The Young Street Terraces are heritage-listed former government offices and nurses' quarters, and now offices, at 36-42 Young Street, in the Sydney central business district in New South Wales, Australia. Its design and construction was attributed to Joseph Paul Walker and built from 1874 to 1875. It is also known as the Sydney Hospital Nurses Annex; Nurses quarters; or Government Offices. It was added to the New South Wales State Heritage Register on 2 April 1999.

== History ==
The land occupied by Young Street Terraces was originally part of the grounds of First Government House. In 1851, the land was granted to Municipal Council of Sydney which subsequently subdivided it for sale. Lots 1 and 2 were sold to O. J. Caraher in 1866, then on to W. Andrews in 1874, and to builder J. W. Walker later that year. Walker built the terrace houses c. 1874-5 and leased them as offices to the Mining Board (Nos. 36, 38 and 40) and the Department of Lands (No. 42). Between 1876–1881, the Department of Mines opened a mining museum in two rooms on the ground floor of No. 38. In 1881, Walker sold the property to J. Robertson. In 1884 the government used the property for Public Works Department offices. Various government departments continued to occupy the terraces until 1936. Between 1937–1982 the terraces provided temporary accommodation for nurses from Sydney Hospital, with the offices converted into living quarters. The rear of the site was converted into a car park in 1961. In 1982, the Sydney Hospital relinquished the building which remained unoccupied after the completion of the Museum of Sydney and associated conservation work on the terraces. In late 1997, the building was refurbished by the Department of Public Works and Services to provide office accommodation for the Sydney Festival and the NSW Historic Houses Trust. The property title was transferred to the Minister for the Arts in 1998.

== Description ==
The Young Street Terraces are in the northern part of Sydney's central business district (CBD). The terraces are in the Victorian filigree architectural style. The building consists of four units, each of three storeys and a basement, interconnected on all floors. The building is generally constructed of rendered brick with timber floors, while the basements are of sandstone and soft brick with concrete floors. The roof is clad in colourbond corrugated steel. The verandah and balcony balustrades are of cast iron. Internally, the major walls are either of rendered masonry or plaster and lath on stud. The interior detail is largely intact in terms of skirting, architraves, doors, windows and their furniture, staircases and skirtings, architraves, doors, windows and their furniture, staircases and fireplaces, and the timber surrounds with fluted pilasters on the first floor. Some of the original doors have been reused elsewhere in the building.

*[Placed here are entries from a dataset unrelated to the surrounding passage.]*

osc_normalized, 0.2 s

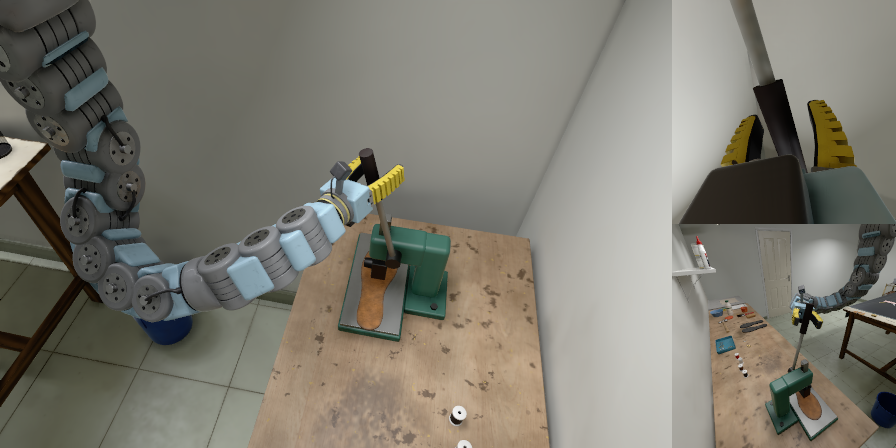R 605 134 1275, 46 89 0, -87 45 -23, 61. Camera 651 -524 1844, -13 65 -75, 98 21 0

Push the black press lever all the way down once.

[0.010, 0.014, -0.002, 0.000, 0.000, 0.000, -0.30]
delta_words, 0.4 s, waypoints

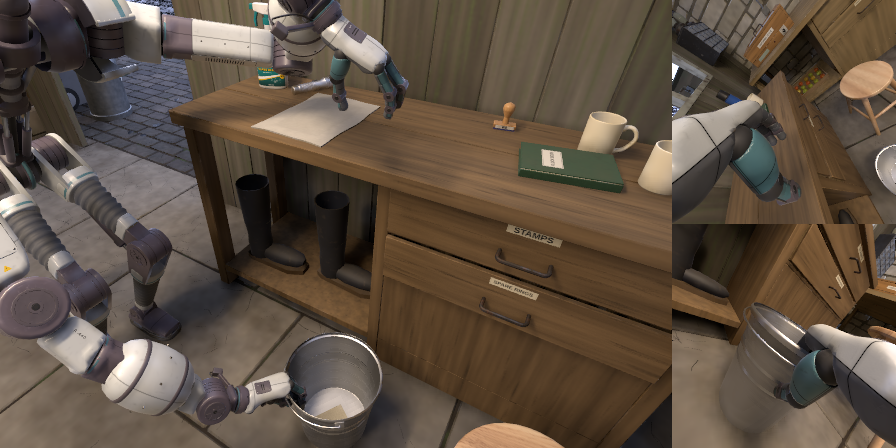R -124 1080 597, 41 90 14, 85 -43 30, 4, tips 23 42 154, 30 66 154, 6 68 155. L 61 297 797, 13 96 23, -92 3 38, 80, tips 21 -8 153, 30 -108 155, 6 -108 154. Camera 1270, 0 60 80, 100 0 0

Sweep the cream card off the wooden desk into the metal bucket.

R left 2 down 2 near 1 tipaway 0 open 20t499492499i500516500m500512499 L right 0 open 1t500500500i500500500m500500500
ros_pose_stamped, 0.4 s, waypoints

=== Modifications and dates ===
Some of the unsympathetic additions to the original building e.g., at the rear of the building some bath and kitchen facilities have since been removed. The building has been refurbished and the services upgraded to provide modern office amenities and services to the occupants.

== Heritage listing ==
As at 8 February 2001, Young Street Terraces are the only buildings that still remain in situ, demonstrating the latter post-Government House phase of development on the First Government House site. They were part of the early development of this area which became the leading government administrative precinct later in the 19th century. Their relative simplicity contrasts with the more opulent public administrative buildings built at the end of the 19th century showing the change in attitude to public buildings. Together with the Phillip Street Terraces, they represent an essentially residential form of building which is now rare in the Sydney CBD. The various adaptations made to the building have been minor and the intention of the residences is still obvious. Young Street Terraces was listed on the New South Wales State Heritage Register on 2 April 1999.